From the end of February to last Friday it rose by more than 10%. When the yield of a fixed income bond rises it means that its market value falls proportionally, because if I want to sell a bond that yields less than what can be obtained at that moment on the market I have to settle for a value lower than the one at which I bought it. And vice versa: between yield and value it is impossible to say which is the chicken and which is the egg. The fact is that in the last three months there has been a tendency throughout the world to to dispose of long-term US federal government bonds and this has determined a loss of value, hence an overheating of performance. Simultaneously, and perhaps consequently, the dollar has depreciated on the foreign exchange markets.

This dual phenomenon is peculiar. US long-term bonds have always been the “paradise sure” for savers around the world, those who desire security much more than immediate profit. A security that comes from the fact that the United States has been considered the hegemonic country since the end of the Second World War: the far greater nuclear power, the most efficient and dynamic economy whose currency stands out in the reserves of all central banks, the most stable democracy, even the center of creation and diffusion of the dominant popular culture (film, television, music, comics).

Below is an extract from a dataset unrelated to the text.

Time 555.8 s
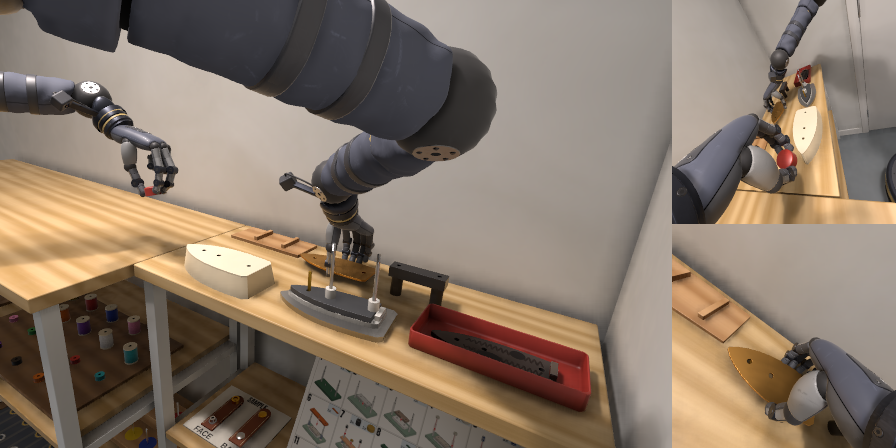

The great American umbrella has covered everyone, has made everyone prosper, it is natural that those who have a fortune to protect invest at least a part of it in government bonds of that country with the longest possible duration, and therefore ask for dollars in exchange for their own currency.

Dollar in crisis and confidence in decline: the Trump effect

Since the new president of the United States of America took office, Donald Trump, at the beginning of this year, the spell seems to have been tarnished. Around the world, the doubt may be creeping in that the United States can no longer, also because it does not want to, play the role of protective power, including economic and financial, that it has exercised up to now. Is it all Trump's fault? Not entirely, but a lot of it, yes. Not entirely, because the loss of luster of American power began at least twenty years ago, with the eruption and affirmation on the world geo-economic scene of other large countries, first and foremost China. A lot, yes, because the Trump administration has blown up the problem, sharply accelerating in three months trends that would otherwise have continued for thirty years. It has dealt tremendous blows to the international system of economic and political cooperation, to the internal legal and political order, even to that pillar of American greatness that for over a century have been its universities. Above all, it has sown uncertainty e confusion, showing the world how the all-powerful America has fallen prey to a handful of unlikely characters of little competence and dubious morality, who utter contradictory cries and counterproductive proclamations.

In this climate, it is no wonder that the dollar is slipping. It will continue to do so until the political and institutional system of that great country finds a way to restore its government to coherence and credibility.